On a concluding note, the order book is the backbone of the Indian trading system. It allows an investor to get an idea about the available bid and ask prices in the system and the total quantity offered, which helps traders make informed decisions. The liquidity and the market trends can also be determined using the order book. The objective of the implementation of the order book is to provide transparency in the trading system. It doesn’t matter if you are new to trading or an experienced trader; understanding the order book is crucial.


Frequently Asked Questions (FAQs)

  1. What is the meaning of bid-ask spread?

    The difference between the highest bid price and the lowest ask price in an order book is called bid-ask spread. The wider the spread indicates lower liquidity and vice-versa.

  2. What is market depth?

    Market depth refers to the market’s ability to fill large market orders without changing the prices significantly. By interpreting the total volume of buy and sell volume at various price levels in an order book, we can gauge the market depth available in the market.

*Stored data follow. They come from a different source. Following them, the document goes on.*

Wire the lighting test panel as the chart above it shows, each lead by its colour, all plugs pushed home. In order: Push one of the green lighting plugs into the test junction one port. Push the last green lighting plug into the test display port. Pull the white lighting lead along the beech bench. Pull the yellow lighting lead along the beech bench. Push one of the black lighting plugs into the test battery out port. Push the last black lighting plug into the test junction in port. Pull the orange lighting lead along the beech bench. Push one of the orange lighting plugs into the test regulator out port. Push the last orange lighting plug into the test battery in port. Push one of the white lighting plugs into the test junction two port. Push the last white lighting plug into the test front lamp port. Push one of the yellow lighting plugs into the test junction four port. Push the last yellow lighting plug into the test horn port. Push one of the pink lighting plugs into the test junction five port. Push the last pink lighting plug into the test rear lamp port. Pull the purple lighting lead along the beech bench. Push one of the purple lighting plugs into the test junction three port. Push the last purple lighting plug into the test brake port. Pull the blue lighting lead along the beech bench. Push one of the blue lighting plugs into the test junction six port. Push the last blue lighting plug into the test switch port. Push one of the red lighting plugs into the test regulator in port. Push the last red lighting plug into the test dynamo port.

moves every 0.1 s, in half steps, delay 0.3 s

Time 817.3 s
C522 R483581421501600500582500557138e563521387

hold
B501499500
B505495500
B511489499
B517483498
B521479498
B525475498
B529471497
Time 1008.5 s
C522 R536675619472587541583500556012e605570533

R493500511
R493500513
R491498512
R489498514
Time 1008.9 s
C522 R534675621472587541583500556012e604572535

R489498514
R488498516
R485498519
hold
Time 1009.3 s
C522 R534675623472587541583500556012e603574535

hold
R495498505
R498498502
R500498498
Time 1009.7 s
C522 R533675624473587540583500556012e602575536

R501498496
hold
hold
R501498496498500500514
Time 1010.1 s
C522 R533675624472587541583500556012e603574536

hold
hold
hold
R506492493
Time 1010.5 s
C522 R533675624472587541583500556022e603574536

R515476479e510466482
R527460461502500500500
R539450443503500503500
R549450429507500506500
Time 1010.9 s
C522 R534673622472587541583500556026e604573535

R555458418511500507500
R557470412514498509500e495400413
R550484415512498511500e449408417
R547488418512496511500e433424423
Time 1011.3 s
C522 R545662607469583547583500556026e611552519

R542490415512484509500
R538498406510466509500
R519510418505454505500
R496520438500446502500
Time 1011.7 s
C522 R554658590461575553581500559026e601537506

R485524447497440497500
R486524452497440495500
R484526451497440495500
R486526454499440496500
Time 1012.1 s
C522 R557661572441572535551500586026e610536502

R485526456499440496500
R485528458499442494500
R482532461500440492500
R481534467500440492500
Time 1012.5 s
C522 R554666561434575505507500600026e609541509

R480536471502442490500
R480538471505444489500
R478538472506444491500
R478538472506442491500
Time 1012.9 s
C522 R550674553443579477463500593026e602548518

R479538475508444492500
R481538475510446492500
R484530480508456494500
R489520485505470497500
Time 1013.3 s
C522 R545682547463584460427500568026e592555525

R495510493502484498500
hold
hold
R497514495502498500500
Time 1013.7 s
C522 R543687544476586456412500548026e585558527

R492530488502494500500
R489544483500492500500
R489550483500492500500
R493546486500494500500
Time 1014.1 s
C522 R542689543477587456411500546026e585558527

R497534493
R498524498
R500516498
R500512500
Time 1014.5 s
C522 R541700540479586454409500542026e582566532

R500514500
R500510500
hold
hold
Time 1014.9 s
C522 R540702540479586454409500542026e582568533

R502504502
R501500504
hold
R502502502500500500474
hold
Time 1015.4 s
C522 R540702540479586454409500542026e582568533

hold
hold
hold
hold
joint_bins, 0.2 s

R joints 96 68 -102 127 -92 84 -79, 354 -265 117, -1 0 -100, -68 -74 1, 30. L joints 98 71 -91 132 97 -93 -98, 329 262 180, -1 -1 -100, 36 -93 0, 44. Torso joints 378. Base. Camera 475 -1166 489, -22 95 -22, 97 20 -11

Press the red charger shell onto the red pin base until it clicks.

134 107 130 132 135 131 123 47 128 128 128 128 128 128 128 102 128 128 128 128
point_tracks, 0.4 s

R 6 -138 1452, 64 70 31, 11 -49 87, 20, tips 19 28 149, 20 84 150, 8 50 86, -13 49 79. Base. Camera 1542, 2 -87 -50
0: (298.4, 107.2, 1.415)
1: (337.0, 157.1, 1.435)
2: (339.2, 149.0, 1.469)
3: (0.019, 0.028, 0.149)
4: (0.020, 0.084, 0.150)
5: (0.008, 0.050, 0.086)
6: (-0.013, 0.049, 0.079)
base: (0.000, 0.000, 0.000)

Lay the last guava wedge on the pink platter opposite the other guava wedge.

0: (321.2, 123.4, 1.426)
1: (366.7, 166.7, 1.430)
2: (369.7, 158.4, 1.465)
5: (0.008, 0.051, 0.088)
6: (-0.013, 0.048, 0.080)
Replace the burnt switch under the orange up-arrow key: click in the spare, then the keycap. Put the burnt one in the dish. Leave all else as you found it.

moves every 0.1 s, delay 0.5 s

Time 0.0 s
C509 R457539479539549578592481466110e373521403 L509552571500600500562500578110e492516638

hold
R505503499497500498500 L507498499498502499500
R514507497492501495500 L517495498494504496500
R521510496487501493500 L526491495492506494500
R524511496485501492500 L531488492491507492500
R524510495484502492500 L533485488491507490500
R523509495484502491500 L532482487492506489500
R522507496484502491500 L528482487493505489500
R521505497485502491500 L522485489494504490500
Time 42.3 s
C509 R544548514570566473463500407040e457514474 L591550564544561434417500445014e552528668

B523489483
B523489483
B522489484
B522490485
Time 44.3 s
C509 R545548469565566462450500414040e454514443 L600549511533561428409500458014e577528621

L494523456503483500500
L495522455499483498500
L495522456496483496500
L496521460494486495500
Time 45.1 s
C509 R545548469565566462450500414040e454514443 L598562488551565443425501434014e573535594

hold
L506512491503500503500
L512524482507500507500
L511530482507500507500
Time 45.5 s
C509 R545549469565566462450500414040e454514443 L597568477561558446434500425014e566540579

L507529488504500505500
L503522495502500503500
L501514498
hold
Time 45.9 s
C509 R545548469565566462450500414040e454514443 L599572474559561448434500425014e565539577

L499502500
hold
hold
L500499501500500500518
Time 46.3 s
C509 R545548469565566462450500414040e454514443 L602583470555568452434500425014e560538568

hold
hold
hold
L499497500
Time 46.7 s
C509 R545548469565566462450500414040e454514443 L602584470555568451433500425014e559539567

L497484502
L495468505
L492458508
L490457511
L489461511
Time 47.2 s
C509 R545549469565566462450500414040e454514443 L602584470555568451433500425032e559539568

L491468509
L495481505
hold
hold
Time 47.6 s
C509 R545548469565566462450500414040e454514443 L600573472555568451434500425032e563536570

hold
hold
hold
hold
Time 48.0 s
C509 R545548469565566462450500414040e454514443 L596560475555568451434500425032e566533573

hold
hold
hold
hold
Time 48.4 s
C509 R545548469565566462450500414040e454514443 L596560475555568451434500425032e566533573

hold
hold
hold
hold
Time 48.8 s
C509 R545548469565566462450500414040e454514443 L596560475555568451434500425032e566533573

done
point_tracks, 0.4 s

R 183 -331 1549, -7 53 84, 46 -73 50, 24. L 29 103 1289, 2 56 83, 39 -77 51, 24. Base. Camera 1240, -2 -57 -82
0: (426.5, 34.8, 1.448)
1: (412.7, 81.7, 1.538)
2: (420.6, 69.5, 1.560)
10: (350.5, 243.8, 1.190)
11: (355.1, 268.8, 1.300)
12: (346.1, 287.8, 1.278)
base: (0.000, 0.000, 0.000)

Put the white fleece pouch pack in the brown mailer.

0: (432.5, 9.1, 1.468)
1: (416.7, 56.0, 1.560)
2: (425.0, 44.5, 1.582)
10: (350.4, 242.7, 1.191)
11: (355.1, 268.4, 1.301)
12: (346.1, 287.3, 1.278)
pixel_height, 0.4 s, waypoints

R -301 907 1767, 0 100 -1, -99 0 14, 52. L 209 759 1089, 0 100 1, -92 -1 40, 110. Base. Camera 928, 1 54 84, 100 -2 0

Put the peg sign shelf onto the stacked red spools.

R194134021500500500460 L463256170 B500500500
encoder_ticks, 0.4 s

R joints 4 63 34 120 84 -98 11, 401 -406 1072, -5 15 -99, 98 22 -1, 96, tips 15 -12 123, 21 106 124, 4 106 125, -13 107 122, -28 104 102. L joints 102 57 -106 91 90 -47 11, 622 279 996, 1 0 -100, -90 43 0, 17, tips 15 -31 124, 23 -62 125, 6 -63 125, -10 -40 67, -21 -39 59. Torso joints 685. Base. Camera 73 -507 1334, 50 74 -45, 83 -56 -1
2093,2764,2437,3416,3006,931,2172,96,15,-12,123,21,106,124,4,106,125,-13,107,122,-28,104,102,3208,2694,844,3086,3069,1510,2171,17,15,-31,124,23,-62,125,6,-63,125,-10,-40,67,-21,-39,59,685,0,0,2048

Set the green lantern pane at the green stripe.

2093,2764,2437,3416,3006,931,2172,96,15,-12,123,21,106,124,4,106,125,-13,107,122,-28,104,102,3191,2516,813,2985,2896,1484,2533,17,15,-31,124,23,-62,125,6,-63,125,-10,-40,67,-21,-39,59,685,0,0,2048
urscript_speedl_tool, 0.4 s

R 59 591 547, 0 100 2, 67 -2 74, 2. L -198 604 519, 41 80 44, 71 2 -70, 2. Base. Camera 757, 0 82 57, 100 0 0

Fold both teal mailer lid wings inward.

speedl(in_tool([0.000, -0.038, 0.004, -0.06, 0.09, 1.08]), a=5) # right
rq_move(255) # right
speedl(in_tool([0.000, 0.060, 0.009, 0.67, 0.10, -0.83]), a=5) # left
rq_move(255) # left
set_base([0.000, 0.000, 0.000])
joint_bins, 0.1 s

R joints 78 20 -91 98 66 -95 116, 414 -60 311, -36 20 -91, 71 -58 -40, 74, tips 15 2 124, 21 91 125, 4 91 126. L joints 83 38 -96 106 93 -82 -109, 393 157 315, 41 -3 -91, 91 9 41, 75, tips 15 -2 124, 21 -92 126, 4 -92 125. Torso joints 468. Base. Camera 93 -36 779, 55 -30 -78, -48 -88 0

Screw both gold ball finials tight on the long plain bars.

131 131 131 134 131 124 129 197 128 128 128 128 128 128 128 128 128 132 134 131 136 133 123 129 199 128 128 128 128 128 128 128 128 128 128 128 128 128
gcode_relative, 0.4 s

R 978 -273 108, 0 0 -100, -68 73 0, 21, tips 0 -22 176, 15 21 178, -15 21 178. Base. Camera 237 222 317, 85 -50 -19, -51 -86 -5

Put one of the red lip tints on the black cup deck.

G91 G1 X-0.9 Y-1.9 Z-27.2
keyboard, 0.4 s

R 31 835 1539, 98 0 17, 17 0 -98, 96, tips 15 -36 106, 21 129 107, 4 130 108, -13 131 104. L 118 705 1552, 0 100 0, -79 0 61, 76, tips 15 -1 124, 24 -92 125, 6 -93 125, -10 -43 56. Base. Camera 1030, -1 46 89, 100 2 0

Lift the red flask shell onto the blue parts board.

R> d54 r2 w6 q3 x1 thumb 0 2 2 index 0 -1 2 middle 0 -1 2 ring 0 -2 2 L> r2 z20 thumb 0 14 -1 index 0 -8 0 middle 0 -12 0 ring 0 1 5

  3. Can I place a buy or sell order directly from the order book?

    Yes, you can directly place the orders from the order book by clicking on the bid and asking prices.

  4. What is the impact cost in trading?

    Impact cost refers to the cost incurred as a result of executing a transaction in the markets. Higher liquidity results in lower impact costs and vice-versa.

  5. Why do order books differ between the exchanges?

    The order book differs across exchanges due to the varying number of market participants, trading activity and other factors across different exchanges.